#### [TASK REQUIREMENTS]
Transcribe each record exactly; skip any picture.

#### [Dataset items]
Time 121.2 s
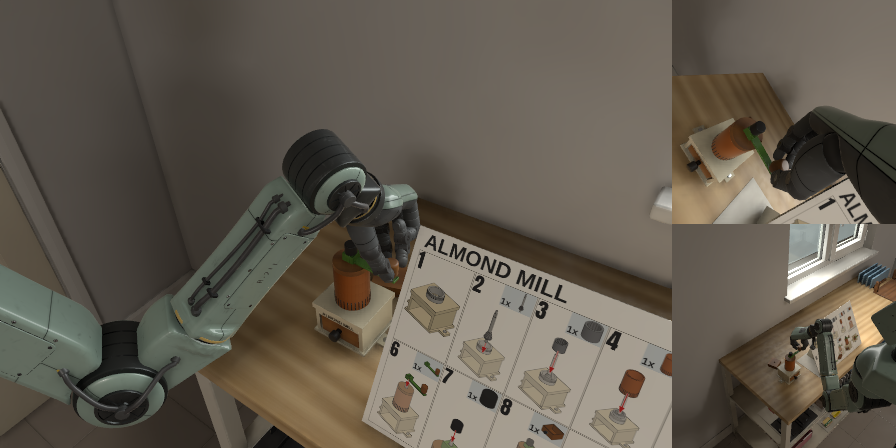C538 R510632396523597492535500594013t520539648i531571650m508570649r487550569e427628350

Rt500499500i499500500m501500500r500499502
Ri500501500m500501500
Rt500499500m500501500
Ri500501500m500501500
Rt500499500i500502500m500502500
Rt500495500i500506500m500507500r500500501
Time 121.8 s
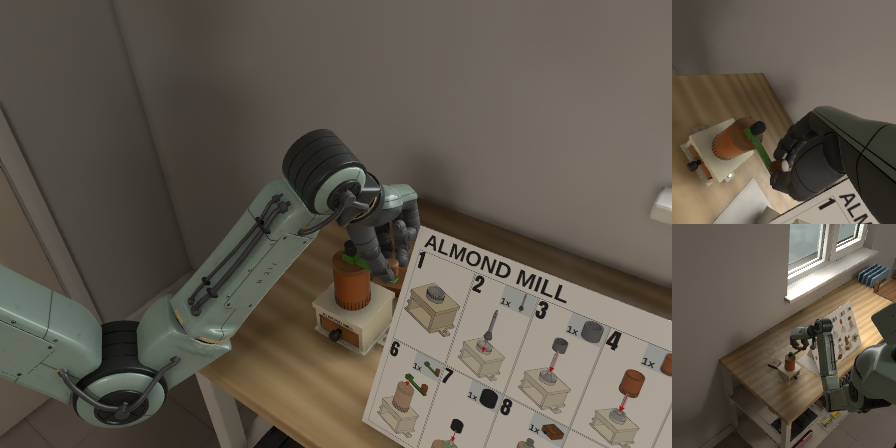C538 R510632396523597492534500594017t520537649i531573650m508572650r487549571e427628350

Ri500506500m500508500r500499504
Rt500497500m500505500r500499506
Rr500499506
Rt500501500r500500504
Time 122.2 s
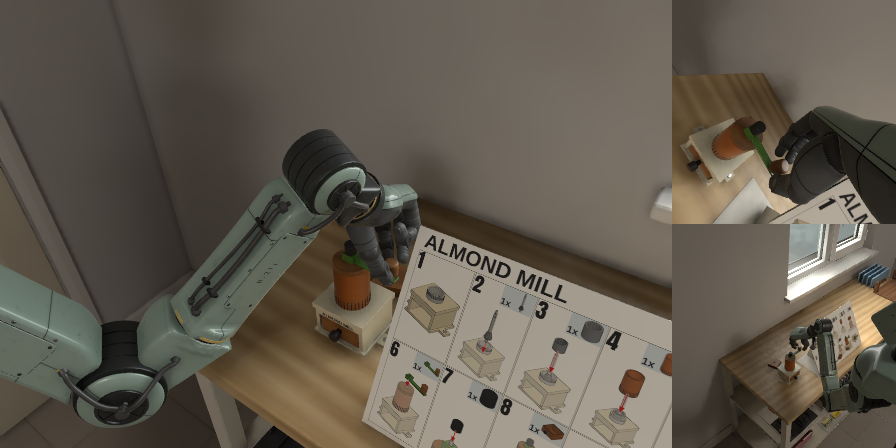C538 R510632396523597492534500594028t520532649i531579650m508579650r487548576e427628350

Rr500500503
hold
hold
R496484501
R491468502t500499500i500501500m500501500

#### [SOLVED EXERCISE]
Time 121.2 s
C538 R510632396523597492535500594013t520539648i531571650m508570649r487550569e427628350

Rt500499500i499500500m501500500r500499502
Ri500501500m500501500
Rt500499500m500501500
Ri500501500m500501500
Rt500499500i500502500m500502500
Rt500495500i500506500m500507500r500500501
Time 121.8 s
C538 R510632396523597492534500594017t520537649i531573650m508572650r487549571e427628350

Ri500506500m500508500r500499504
Rt500497500m500505500r500499506
Rr500499506
Rt500501500r500500504
Time 122.2 s
C538 R510632396523597492534500594028t520532649i531579650m508579650r487548576e427628350

Rr500500503
hold
hold
R496484501
R491468502t500499500i500501500m500501500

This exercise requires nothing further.